Some ideas were predictable: family, friends, scriptures, even rain. But I love what the boys have come up with during the past few weeks. Things like cheetahs (Noah's favorite fast animal), magnets and legos (toys that keep us very busy for long periods), new countertops (I totally agree with that one Luke!), broccoli (one of their favorite vegetables?!) and peacocks (because they were so fun to chase at the zoo).
One notably missing item, to me at least, was this baby sister we've been talking SO much about. But I didn't want to push it. Maybe they hadn't thought of it, or maybe they just didn't feel so grateful for her -- yet. But when I picked up Noah from Joy School on Thursday he proudly presented me with his art for the day.
It melted my heart a little. Oh, I know there's going to be times, some that are right around the corner and others that are years away, where situations may cause him to feel otherwise, but at the core of who this little boy is, I know he's thankful.
So am I.
It's been no secret that this pregnancy has not been my most favorite thing.
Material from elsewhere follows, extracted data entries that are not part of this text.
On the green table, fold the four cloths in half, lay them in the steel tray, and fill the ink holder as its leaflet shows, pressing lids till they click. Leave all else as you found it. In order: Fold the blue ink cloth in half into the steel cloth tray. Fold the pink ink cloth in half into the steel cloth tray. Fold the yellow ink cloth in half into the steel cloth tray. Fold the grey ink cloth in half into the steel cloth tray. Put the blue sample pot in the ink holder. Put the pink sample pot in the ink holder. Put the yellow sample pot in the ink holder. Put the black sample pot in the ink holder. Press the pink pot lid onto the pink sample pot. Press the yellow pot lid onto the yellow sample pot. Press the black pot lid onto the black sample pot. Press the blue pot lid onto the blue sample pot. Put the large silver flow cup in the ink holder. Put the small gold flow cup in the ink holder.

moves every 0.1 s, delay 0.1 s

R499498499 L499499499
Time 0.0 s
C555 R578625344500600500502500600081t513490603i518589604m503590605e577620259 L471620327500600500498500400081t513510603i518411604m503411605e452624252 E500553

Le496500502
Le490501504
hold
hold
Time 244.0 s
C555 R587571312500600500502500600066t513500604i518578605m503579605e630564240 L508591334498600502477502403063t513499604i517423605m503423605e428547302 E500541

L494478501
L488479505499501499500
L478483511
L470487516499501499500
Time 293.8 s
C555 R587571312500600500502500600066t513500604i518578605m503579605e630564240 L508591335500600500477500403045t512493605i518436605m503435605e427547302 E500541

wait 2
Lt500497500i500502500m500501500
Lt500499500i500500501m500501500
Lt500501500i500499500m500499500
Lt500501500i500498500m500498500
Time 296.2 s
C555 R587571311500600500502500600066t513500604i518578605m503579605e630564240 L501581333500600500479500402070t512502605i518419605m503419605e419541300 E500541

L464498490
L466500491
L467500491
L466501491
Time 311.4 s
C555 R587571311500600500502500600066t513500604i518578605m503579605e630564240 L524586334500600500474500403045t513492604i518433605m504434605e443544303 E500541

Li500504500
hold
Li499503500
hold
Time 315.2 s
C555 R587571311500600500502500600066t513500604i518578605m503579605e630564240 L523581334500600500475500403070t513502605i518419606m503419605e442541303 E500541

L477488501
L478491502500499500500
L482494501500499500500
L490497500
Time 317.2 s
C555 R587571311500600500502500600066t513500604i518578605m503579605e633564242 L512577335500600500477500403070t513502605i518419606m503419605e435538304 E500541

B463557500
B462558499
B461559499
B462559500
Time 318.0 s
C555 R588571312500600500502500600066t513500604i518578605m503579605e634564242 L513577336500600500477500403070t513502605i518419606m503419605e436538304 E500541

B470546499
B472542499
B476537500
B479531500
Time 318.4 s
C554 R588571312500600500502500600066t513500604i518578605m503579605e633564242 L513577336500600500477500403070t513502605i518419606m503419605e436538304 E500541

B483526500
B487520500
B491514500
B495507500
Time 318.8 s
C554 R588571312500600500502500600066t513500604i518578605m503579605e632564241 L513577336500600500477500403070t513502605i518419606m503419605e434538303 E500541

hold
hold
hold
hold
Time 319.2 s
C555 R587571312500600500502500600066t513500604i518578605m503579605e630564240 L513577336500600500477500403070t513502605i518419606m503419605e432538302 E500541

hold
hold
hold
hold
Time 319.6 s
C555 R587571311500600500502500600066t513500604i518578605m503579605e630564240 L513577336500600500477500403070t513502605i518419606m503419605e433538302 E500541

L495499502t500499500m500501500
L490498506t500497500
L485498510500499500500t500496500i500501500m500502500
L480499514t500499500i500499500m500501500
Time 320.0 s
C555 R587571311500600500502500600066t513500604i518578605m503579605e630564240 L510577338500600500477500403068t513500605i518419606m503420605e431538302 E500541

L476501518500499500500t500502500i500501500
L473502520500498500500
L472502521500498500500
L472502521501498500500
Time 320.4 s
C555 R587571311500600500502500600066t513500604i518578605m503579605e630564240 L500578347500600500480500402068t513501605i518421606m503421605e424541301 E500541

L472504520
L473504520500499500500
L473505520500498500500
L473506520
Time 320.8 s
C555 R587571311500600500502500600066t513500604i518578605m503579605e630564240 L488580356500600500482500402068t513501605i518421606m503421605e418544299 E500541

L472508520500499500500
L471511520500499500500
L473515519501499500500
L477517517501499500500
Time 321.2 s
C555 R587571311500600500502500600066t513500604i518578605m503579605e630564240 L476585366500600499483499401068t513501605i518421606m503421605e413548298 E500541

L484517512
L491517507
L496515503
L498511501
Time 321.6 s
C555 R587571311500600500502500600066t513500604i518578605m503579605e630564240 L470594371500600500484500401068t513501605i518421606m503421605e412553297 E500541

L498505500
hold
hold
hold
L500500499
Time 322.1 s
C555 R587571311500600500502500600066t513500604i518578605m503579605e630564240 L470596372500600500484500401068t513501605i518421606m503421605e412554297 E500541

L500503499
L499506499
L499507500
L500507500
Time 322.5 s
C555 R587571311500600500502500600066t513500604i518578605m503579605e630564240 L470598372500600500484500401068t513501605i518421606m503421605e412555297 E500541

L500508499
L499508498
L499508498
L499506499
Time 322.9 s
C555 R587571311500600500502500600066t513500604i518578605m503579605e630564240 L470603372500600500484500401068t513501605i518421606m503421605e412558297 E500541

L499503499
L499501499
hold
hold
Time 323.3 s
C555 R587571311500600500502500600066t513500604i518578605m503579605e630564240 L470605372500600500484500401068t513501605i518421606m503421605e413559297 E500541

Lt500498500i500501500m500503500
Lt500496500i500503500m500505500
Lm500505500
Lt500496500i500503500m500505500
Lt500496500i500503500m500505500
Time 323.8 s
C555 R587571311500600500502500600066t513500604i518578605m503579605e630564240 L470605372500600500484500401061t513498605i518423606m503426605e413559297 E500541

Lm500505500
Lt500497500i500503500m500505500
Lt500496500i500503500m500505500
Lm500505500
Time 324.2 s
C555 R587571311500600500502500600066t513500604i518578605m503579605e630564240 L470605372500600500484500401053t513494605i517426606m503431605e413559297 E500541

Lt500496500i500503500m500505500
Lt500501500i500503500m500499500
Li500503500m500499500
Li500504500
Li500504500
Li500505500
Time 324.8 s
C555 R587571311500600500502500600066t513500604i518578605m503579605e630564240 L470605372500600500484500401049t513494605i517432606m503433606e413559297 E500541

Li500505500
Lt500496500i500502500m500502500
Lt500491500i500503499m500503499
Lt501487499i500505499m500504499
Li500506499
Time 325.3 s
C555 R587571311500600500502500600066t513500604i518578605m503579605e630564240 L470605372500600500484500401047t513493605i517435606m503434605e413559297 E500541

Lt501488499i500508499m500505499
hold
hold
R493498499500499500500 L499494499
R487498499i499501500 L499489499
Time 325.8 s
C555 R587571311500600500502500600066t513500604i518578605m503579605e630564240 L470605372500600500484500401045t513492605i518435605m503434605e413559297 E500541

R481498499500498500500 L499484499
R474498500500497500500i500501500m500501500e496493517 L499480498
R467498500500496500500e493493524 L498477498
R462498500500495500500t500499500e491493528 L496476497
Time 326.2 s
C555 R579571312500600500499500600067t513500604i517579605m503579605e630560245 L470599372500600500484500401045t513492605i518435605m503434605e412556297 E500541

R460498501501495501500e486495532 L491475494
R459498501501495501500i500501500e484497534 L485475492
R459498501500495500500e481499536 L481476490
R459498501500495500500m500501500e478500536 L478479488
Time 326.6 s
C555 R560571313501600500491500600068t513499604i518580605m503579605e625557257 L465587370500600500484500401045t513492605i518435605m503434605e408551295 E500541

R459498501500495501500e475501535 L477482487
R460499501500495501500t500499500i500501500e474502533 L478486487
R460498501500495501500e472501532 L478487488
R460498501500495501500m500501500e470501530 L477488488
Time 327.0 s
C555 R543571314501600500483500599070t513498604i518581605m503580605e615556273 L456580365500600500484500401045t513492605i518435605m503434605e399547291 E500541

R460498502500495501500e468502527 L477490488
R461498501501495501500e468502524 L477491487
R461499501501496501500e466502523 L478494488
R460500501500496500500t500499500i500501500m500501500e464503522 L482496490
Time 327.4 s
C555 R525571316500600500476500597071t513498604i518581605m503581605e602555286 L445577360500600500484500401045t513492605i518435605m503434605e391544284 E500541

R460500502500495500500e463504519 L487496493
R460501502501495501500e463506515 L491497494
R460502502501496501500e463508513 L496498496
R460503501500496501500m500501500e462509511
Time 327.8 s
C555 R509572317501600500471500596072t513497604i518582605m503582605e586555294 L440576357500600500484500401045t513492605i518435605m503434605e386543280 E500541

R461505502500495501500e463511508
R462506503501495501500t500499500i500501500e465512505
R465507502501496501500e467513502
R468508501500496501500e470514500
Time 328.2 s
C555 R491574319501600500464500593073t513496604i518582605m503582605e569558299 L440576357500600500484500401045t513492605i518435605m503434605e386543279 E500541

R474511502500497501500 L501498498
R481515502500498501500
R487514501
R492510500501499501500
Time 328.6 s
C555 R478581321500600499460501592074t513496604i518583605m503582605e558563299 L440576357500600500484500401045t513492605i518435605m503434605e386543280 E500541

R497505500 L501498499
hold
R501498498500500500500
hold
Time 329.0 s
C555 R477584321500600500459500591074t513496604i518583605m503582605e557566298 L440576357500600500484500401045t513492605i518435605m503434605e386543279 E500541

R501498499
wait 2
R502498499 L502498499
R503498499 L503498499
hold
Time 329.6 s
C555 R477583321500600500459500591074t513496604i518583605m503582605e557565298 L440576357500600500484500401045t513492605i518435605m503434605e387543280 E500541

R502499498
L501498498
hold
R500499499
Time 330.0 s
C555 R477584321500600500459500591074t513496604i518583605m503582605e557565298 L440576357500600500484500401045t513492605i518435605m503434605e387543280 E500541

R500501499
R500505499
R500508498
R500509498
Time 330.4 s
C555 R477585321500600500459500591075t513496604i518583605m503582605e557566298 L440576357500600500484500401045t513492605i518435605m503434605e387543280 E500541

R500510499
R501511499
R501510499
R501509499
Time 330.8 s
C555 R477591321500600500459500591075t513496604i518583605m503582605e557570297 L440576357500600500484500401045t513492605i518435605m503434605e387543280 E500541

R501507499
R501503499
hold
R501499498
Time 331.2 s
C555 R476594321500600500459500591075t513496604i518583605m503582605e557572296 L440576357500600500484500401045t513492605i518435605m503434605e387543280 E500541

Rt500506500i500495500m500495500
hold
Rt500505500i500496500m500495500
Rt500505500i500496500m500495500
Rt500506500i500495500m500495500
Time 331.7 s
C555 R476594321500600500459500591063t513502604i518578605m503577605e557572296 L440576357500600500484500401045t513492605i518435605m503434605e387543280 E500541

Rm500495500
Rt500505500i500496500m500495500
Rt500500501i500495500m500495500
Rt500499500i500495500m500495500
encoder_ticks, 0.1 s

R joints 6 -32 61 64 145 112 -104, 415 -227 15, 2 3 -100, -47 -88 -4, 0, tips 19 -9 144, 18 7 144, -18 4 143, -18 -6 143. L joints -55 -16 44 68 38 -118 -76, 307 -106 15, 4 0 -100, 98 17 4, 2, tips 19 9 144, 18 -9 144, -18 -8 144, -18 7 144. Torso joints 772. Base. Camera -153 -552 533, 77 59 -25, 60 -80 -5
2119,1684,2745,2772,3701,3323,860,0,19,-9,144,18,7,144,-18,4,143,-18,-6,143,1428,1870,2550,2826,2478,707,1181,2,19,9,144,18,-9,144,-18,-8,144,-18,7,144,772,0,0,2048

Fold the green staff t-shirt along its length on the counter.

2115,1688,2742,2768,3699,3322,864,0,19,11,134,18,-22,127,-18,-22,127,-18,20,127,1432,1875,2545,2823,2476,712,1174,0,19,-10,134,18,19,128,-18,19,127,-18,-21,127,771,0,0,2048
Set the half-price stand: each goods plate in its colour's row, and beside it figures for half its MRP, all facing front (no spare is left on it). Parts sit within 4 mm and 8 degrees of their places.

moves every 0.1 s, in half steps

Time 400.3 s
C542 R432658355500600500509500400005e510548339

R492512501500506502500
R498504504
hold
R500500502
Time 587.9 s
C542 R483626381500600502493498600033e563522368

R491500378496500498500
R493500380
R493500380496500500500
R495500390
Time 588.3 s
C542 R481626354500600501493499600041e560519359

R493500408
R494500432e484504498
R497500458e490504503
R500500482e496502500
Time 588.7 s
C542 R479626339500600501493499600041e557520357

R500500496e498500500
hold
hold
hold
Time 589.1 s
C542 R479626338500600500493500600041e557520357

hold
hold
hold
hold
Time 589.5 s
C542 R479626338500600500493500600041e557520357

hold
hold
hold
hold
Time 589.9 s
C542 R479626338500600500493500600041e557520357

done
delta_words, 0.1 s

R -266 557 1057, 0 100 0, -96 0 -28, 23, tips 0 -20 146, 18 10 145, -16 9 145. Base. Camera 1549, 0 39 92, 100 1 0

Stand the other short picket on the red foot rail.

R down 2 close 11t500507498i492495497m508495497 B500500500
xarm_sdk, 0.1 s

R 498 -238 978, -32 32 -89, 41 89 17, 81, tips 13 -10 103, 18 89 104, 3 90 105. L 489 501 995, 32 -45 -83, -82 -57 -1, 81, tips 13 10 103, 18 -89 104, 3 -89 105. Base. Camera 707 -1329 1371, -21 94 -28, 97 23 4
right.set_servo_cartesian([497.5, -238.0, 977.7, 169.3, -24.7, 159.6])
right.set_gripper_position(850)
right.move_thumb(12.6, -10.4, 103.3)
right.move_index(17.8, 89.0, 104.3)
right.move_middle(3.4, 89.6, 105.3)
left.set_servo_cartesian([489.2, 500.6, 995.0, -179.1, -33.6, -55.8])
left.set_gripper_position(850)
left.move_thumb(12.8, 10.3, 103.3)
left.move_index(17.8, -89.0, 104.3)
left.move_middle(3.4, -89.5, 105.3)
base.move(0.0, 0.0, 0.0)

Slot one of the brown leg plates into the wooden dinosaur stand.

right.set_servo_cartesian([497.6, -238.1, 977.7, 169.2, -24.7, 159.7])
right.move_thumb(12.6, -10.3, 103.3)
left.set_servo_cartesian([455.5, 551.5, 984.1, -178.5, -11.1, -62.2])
In the beginning it left me unable to do much except survive. But I gained a little insight into what it must be like to have a chronic, debilitating illness and my empathy for others I know who are suffering grew. It's been frustrating, embarrassing and just outright maddening to deal with the worst acne I've EVER had for the past six weeks. Some days I haven't wanted to leave the house (so I didn't) because it's just so bad. I've avoided a few social situations and been a little more removed from life than I otherwise would have been. But I've tried to find some silver lining and realize that even this experience has enlarged my heart and given me an understanding for how others think and feel and act when going through a similar situation. I'd give just about anything for a magic wand to make it all disappear.
I'm grateful to be nearly finished with the seemingly forever process of growing this baby, and also thankful that this pregnancy didn't result in a miscarriage, like a few others have.
I'm thankful for friends who have been beyond excited about our little girl. Throughout my pregnancy little girl things have been dropped off on my porch by friends who just couldn't pass up the cuteness. At times when I still felt cautious, when I wasn't quite ready to believe completely that this would all work out, I hung onto the optimism of friends who just wanted to celebrate that things were good right now. It made such a huge difference. They will never know how much I appreciated such thoughtful acts.
I'm thankful that Nate and I celebrated our 9th anniversary last week. I think back to eight and nine years ago when we definitely did love each other, but comparing it to now, I feel like that love has grown exponentially. We truly are each others greatest support and confidants. Nothing makes me happier than to help him and our boys succeed, in whatever capacity I can. And I know that in parenting, relationships, and reaching personal goals, he's my partner and supporter in all of it.
Our anniversary gifts to each other showed that over these nine years we've learned a bit about what's truly meaningful to each other. Nate came home from work with the most beautiful bouquet of fall flowers: roses and sunflowers and all kinds of other beauty in oranges and yellows. He found a card with the most perfect message for me and us. I, on the other hand, spent a good portion of the day cleaning out the garage so that after a couple of months of house construction our cars could both finally fit. Both of us were so grateful.
The bottom line: we are blessed. Being the mom of this little family is literally my dream come true. Spending the day with my kids is the best kind of work I could ever do. I'm grateful every day for the many opportunities we have to love each other, snuggle and learn together. Life certainly has its disappointments and heartaches, but I'm thankful that these are the people who will help me get through those moments and celebrate the goodness that also comes to us in abundance.